CJ Maraga cites legislative loopholes in poll system

Chief Justice David Maraga. [Photo: Courtesy]

Two eminent judges on Monday warned Kenya of the political risks it faces for failing to cure the weaknesses in its electoral systems.

Retired South African judge Johann Kriegler who probed the flawed 2007 polls warned the nation against solving political problems in the corridors of justice.

And Chief Justice David Maraga raised the flag on gaps in the law relating to an annulment of a presidential election and the withdrawal of a candidate from the top race.

“Whereas the law is clear about what happens should a candidate die in between, the lack of specificity in regard to withdrawal leaves us with uncomfortable grey areas that require legislative attention,” noted Justice Maraga. (See separate story).

Mr Kriegler, a former Independent Review Commission (IREC) chairman, said Kenya had become too obsessed with the law as an end to political disputes, thus triggering unending power struggles.

The retired justice also warned against politicising the performance of the Judiciary, an arm of government, adding there is need to give up litigation for political dialogue.

“Lawyers do not comprehend the complexity of the elections. Elections are political processes, not legal. Law is about substance; elections are about perceptions,” explained Kriegler.

In his address yesterday to advocates during the Law Society of Kenya Colloquium (conference) on the Presidential Election Petitions last year, Kriegler asked lawyers to de-legalise elections and seek political solutions to electoral rows.

Although he acknowledged the nation had made progress in the electoral process, he said Kenya had resorted to law even in situations that can be solved politically.

“You have not let go of the ethnic suspicions that the colonial masters left you with. Use law as the ultimate resolve in political disputes,” he said.

The warning comes against a backdrop of a consistent push by the Opposition for electoral reforms.

Calls for poll reforms and lack of dialogue have led to the hardening of political stances, with National Super Alliance leader and opposition chief Raila Odinga now threatening to stage a swearing in ceremony this month. 

In reference to the 2007 presidential vote, Kriegler said the solution to electoral disputes did not lie with the late Samuel Kivuitu and his team, or retired President Mwai Kibaki or Raila.

Instead, he attributed the problem that has bedeviled the country’s polls and democracy to the political styles of Kenyans.

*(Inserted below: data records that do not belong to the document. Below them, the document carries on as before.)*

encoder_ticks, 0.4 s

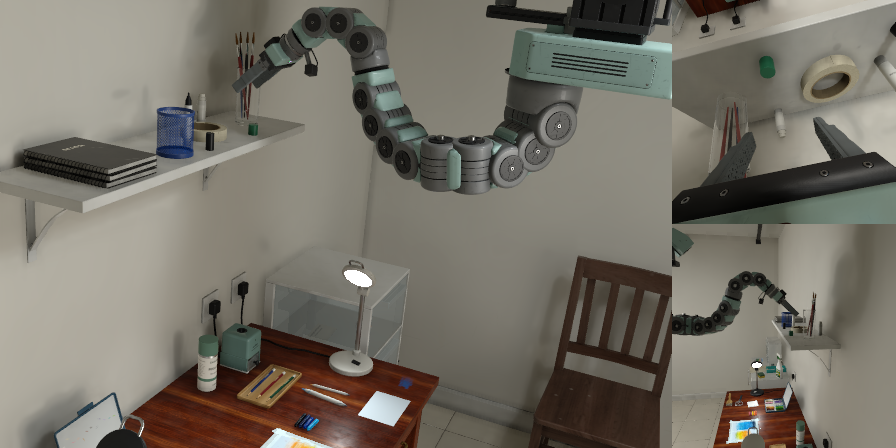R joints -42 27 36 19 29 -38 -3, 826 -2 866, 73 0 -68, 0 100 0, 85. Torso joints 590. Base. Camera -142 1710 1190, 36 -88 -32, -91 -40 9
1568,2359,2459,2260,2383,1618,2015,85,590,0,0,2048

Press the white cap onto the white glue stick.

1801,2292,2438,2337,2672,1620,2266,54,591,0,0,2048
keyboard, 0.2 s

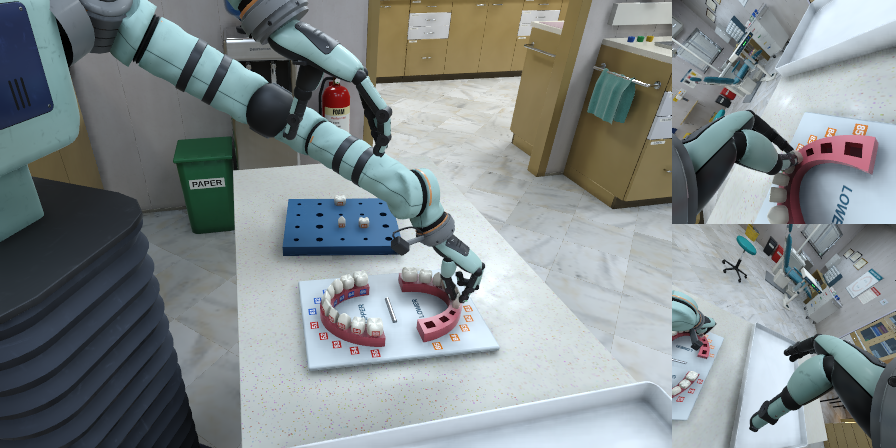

“You have reduced your elections to an excuse to go to court. You have politicised and judicialised the electoral process.

“You have to set aside the political contest and dialogue. Keep the law out of politics as far as humanly possible,” said Kriegler.

Expensive elections

Commenting on last year’s general election, he said Kenya conducted the most expensive elections in the world and was the most complex and litigious country around the globe.

“I must congratulate Kenya. You have the most expensive elections in the world and you have evolved with the most complex elections in the world in 2017,” Kriegler said.

The IREC report had suggested that Kenya puts up an integrated and secure tallying and data transmission system to allow computerised data entry and tallying at the constituency level.

This was to increase transparency, verifiability and reduce suspicion among the charged political divides.

The Kriegler’s commission found there were too many electoral malpractices from several regions perpetrated by all the contesting parties to conclusively establish which candidate won the 2007 presidential polls.

The malpractices included bribery, vote buying, intimidation and ballot stuffing by both sides, as well as incompetence on the part of the defunct Electoral Commission of Kenya (ECK), which was shortly thereafter disbanded by the new Parliament.

Kriegler made a raft of recommendations, including the setting up of an independent body to manage elections.

These were the same questions and issues that haunted the country during polls since 1963.

The lawyers agreed that even witchcraft had refused to go; from the colonial times until today.

The Supreme Court decision on September also came into sharp focus, with two leading senior counsel, Ahmednassir Abdullahi and Pherozee Nowrojee, differing on the interpretation.

Senior lawyer Ahmednassir, who was litigating for President Uhuru Kenyatta, was of the view that the highest court in the land took a wrong approach in the first case ‘for looking for evidence’ on behalf of the Opposition leader Raila Odinga.

“There is no place for the Supreme Court to play an inquisitorial (where court is actively involved in investigating the facts of the case) role. It is putting itself in the shoes of the petitioners,” he said.

Leave parties

“Court should leave parties to litigate their case and if they have no evidence, too bad for them.”

However, Nowrojee said the court did well to question the conduct of the electoral agency and to seek evidence.

“That was the justification of the losers. There were 11,000 Forms 34 that were missing. 

“The first judgment was sound and important especially about the compliance by officials,” he said. “We need to shift the goals of IEBC saying that you can’t prove me wrong.”

Lawyers also differed on whether the Supreme Court was too soft for not naming and punishing perpetrators of poll malpractises, while others felt the court gave Raila an opportunity to battle it in the repeat poll, which he squandered.